ISCVE WHO Make Listening Safe 600x300 Image 2021

Make Listening Safe – A project by the WHO

The World Health Organisation (WHO) in conjunction with International Telecommunication Union (ITU) through a multi-stakeholder collaboration involving experts from professional associations, civil society organisations and the private sector has published a global standard to make listening safe.

Through this campaign, WHO aims to raise awareness about safe listening practices especially among young people and highlight the need for safe listening to policy-makers, health professionals, parents and others.

The World Health Organization (WHO) estimates that billion young people worldwide could be at risk of hearing loss due to unsafe listening practices.

Over 43 million people between the ages of 12–35 years live with disabling hearing loss due to different causes.

Among teenagers and young adults aged 12–35 years in middle- and high-income countries: ƒ

  • Nearly 50% are exposed to unsafe levels of sound from the use of personal audio devices. ƒ
  • Around 40% are exposed to potentially damaging sound levels at clubs, discotheques and bars.
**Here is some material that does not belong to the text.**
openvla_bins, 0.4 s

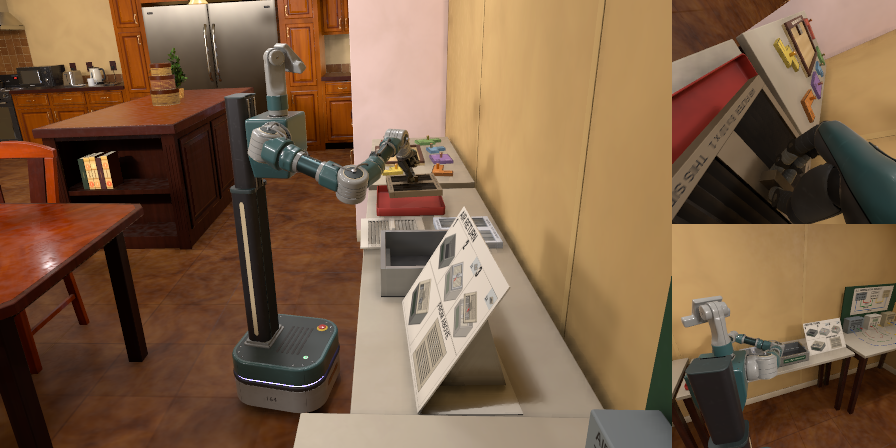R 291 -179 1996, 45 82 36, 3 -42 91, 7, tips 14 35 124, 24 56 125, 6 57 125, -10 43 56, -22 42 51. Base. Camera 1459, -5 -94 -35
Noise-induced hearing loss is irreversible.

Exposure to loud sounds for any length of time causes fatigue of the ear’s sensory cells. The result is temporary hearing loss or tinnitus (a ringing sensation in the ear).

A person enjoying a loud concert may come out experiencing ‘muffled’ hearing or tinnitus. The hearing improves as the sensory cells recover.

When the exposure is particularly loud, regular or prolonged, it can cause permanent damage of the sensory cells and other structures, resulting in irreversible hearing loss.

How to make listening safe

There are many actions which can be taken to make listening safe for all. These include measures put in place by individual users, as well as parents, teachers, managers, manufacturers and governments.

Steps can include;

  • Keep the volume down
  • Limit time spent engaged in noisy activities
  • Monitor safe listening levels
  • Heed the warning signs of hearing loss
  • Get regular hearing check-ups

The standard includes suggested further steps that can be taken by parents, teachers, physicians, governments and manufacturers to help resolve the situation.